Some pretty decent pack of macroeconomic data from the US was published recently. Weekly unemployment fell to 232k applications (versus estimated 230k), and Philly FED Manufacturing Index rose to 23.2 points in April instead of falling by 20.1 points from a high of 22.3 points last month. Index of leading indicators in the economy (US Conference Board Index ) for March fell as expected (0.3%).

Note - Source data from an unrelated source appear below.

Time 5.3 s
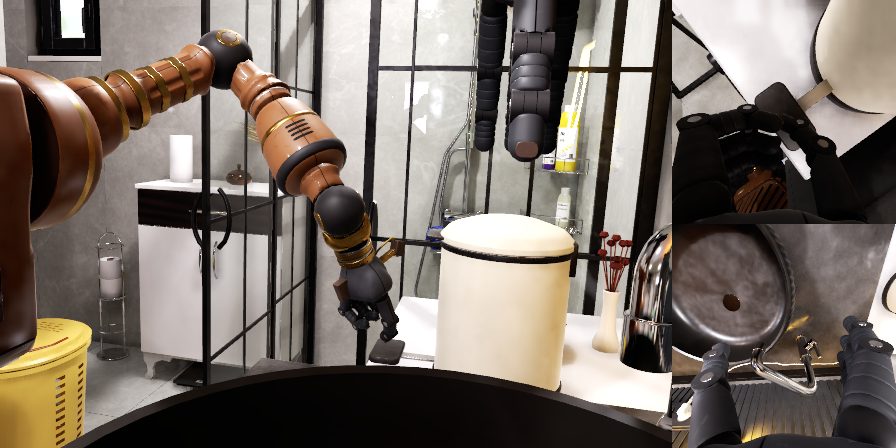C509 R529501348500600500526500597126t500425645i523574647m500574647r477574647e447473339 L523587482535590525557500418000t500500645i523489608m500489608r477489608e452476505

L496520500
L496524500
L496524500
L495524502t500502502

The balance of the week for the US Dollar starts to look quite good - Friday is the fourth consecutive day increase in the US Dollar Index and the strengthening of the dollar can also be seen today in the broad market. The rising yields of US bonds are starting to support, which may be the result of a growing conviction that FED members may be leaning towards 4 interest rate hikes this year if they are given pretexts in the form of good macroeconomic data in the coming months. Noteworthy in this respect were the words of William Dudley from the FED branch in New York, which in a nutshell indicated that the FED should consistently do its work by bringing interest rates relatively quickly to the neutral level. Nevertheless, the dollar will need a stronger reason to be resisted by significant resistance, and May may be planned for May on key US data (ISM indices and Labor Department readings), although in the coming week the dollar may be stronger due to weakness of other currencies - the euro, pound and possibly also yen.
Let's now take a look at the US Dollar Index technical picture at the H4 time frame. The market has broken through the technical resistance at the level of 89.96 (now support) and it looks like is heading towards the next technical resistance at the level of 90.29. The strong momentum and positive stochastic indicators are supporting the short-term bullish outlook.